A little background first...
Just finished up a survey on approximately 100 acres of rural, semi-rugged land. It was not a cheap survey by any means. Among other issues, in particular, the client's NW corner was the N1/4 of the Section and his West line was the 1/4 line. The last known recovery of the N1/4 took place in 1943 by a surveyor named Charlie Condra (a semi-famous surveyor from my area). Since around 1985, recorded surveys of the N line of the section presume this corner is lost, and surveyors have blown through the N1/4 and have surveyed this line as straight from SC to SC. YIKES! This puts the line about 7 feet North of where it appears it actually is.
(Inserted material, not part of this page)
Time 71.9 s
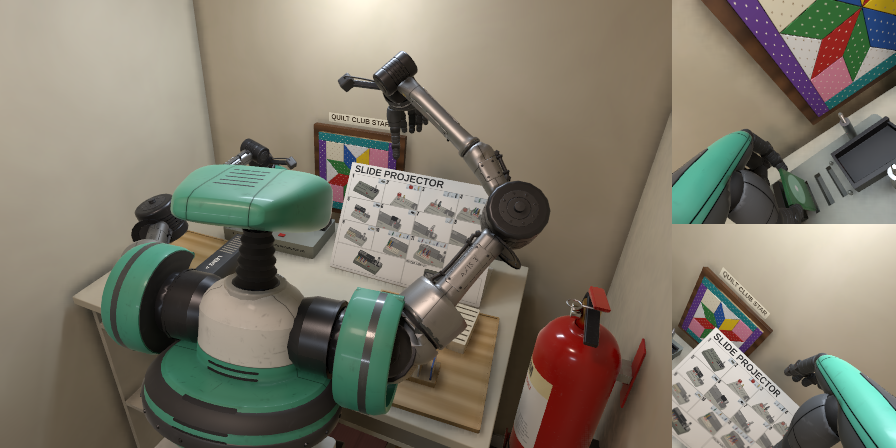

It makes me wonder why no one even attempted to proportion it back in, at the least.
We spent two days piecing together some notes from 1906 by a surveyor of the name Kelley. All of the B-trees Kelley took were gone. However (using other shreds of evidence Kelley left behind), we end up recovering the stone 2-feet below grade about 1 foot North of an old fence post. Evidence of ancient tree lines run out both West and East from the stone. Bang! Bang!
We are grateful that our client values thorough practice.
Back to the topic...
On the South side of this tract lies a 250' transmission line easement. We show this and dimension it on our plat. The easement descriptions were hideous, overlapping and a PITA to straighten out in the first place.
Our client emails us yesterday and requests (for the utility company) that we need to provide a map of the easement (to said utility company) as it relates to this tract, preferably in an ESRI shapefile that said utility company prefers. [sarcasm]No problem.[/sarcasm]
But, we don't work in .shp. It's not that we can't, but it does require conversion. Maybe the fact that they assume we will do this for no charge rubs me wrong. Maybe I need more sleep?
Questions...
1) Do we have a responsibility to provide this at no cost to the utility company?
2) Does this extend our liability?
I will have to check back after while. Going to hunt for some bars 😉
Thanks in advance!
> 1) Do we have a responsibility to provide this at no cost to the utility company?
> 2) Does this extend our liability?
1. Absolutely not.
2. Probably yes since *.shp files are generally geo-referenced. You will definitely need to qualify your datum and precision. Much as I hate disclaimers, you might need to explain your location. Geo-data is some of the most misplaced and misused when circulated among various end-users in my opinion.
What a great life! Out in the county working at snooping out PLSS corners, then for fun going back to the woods looking for bears! Cool! Jp
Look at the original contract.
If it is there, you do it. If it isn't you do not without a new contract and probably more money.
If you are trying to be nice to the client, that might change things, but without a contract, I don't know how your liability isn't essentially endless. I am no lawyer, so I am interested in what comes up here.
> > 1) Do we have a responsibility to provide this at no cost to the utility company?
> > 2) Does this extend our liability?
>
>
> 1. Absolutely not.
:good:
>
> 2. Probably yes since *.shp files are generally geo-referenced. You will definitely need to qualify your datum and precision. Much as I hate disclaimers, you might need to explain your location. Geo-data is some of the most misplaced and misused when circulated among various end-users in my opinion.
:good:
Also the GIS/mapping group in the utility may have little communication with the survey (construction/engineering) group of the same company. Had a little experience with this some years ago teaching a CAD (MicroStation) course to members of a utility engineering group. Course had a segment on error induced by Ohio SPC system conversion from metric to US feet vs international feet.
This triggered questions on what they viewed as a related in house problem. From the little I was told it appeared members of upper level management wanted GIS to establish one coordinate system for use from Ohio to Texas. All historic data (NAD 27 & NAVD 29) was proposed to be converted to this new system and combined with currently acquired data. Engineering group was run by mechanical/electrical that could not understand surveyor reluctance. Was a very interesting evening.
>
>
> 1) Do we have a responsibility to provide this at no cost to the utility company?
Absolutely not, you do not have a responsibility to provide a 3rd party your data.
> 2) Does this extend our liability?
Certainly, if you provide someone data above and beyond what you are contracted to do then it more than likely extends your liability. To what degree...is unknown.
With that said, you should have a standard electronic document waiver that accompanies any and all electronic data with all the CYA phrases in case the end user decides to import your US Survey Feet data into GIS setup in FEET...or the many variations thereof.
I have no problems sending utility companies information and in turn they typically have no issues in sending us GIS files for utilities. In that aspect in can be a win-win, but just be sure your covered contractually and liability-wise.